Sebi splits CMD post in top 500 companies

The Asian Age.

Business, Market

Makes webcast of shareholders meeting mandatory.

Market regulator Sebi has approved most of the recommendations of corporate governance panel. The key changes accepted by Sebi are

Mumbai: The Securities and Exchange Board of India (Sebi) on Wednesday approved most of the recommendations of Uday Kotak-led corporate governance panel, which had proposed sweeping changes to governance practices followed by listed firms in India including the separation of the office of chairman and MD, enhanced monitoring of subsidiaries and disclosure of related party transactions. 

Out of eighty recommendations put forward by the committee, Sebi chairman Ajay Tyagi said that around 40 recommendations were approved without any modifications while 15 proposals were accepted with certain modifications. 

Among the recommendations approved with modifications include the separation of the office of CEO and chairperson. This will be initially made applicable to the top 500 listed entities by m-cap with effect from April 1, 2020. 

The regulator has also made it mandatory for the webcast of annual general meetings (AGM) for top 100 companies by m-cap from FY19.

Listed firms will also have to seek minority shareholders approval for royalty or brand payments to related party exceeding two per cent of the consolidated turnover.

In order to improve the effectiveness of corporate boards, the regulator has asked top 1,000 entities to have a minimum of six directors by April 1, 2019. It has also put restrictions on the number of boards in which an individual can hold directorship. 

From April 1, 2019 an individual can become director in only eight firms, which will be further reduced to seven by April 1, 2020. 

Additionally, top 500 firms by m-cap will have to appoint atleast one-woman independent director by April 2019. 

Other major recommendation which were approved includes disclosure of utilisation of funds from QIP or preferential issues, disclosure of auditor credentials, audit fee, reasons for resignation of auditors, enhanced role of the audit committee, nomination and remuneration and risk management committee and the disclosure of expertise or skills of directors. 

 

The Sebi board decided to refer about 15 recommendations to various agencies including government agencies, other regulators and professional bodies. 

Such recommendations include strengthening the role of ICAI, internal financial controls, adoption of India Accounting Standards and governance aspects of PSEs.

Sebi set to bring in physical derivative settlement

In a bid to reduce high level of speculation in the derivatives market, market regulator Sebi has decided to introduce physical settlement for all stock derivatives in a phased and calibrated manner. 

To discourage small investors from taking highly speculative trades, Sebi approved a framework where the level of exposure an individual can take in the futures and options segment would be based on his or her disclosed income as per their I-T returns over a period of time. 

For exposure beyond the computed exposure, the intermediary would be required to undertake rigorous due diligence and take appropriate documentation from the investor. 
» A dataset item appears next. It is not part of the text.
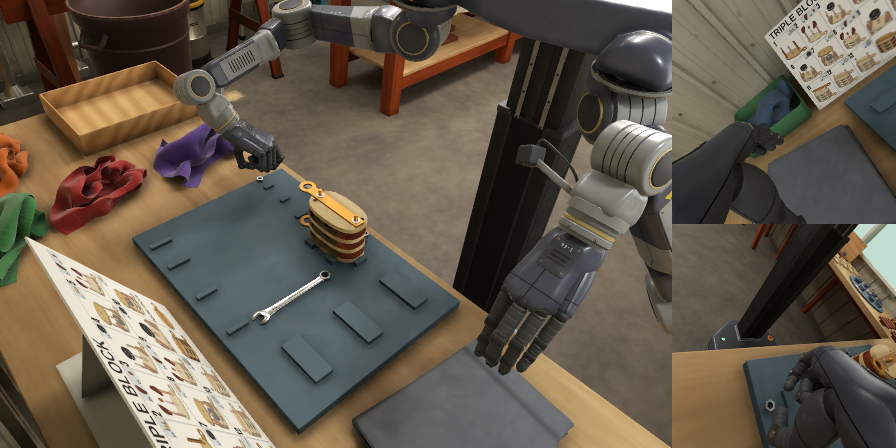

For the smooth transition to physical settlement from the current cash settlement in the market, it has decided to enhance the eligibility criteria for a stock to get included in the derivatives segment. 

Stocks, which are currently in derivatives, but fail to meet any of the enhanced criteria would be physically settled. Such stocks would exit the derivative segment if they fail to meet any of the enhanced criteria within a period of one year. 

“Around 26 per cent of the volumes in the equity derivative segment is accounted by retail investors. Moving to physical settlement would reduce speculation in the derivative market and facilitate greater alignment of price with the cash market,” Sebi chairman Ajay Tyagi said.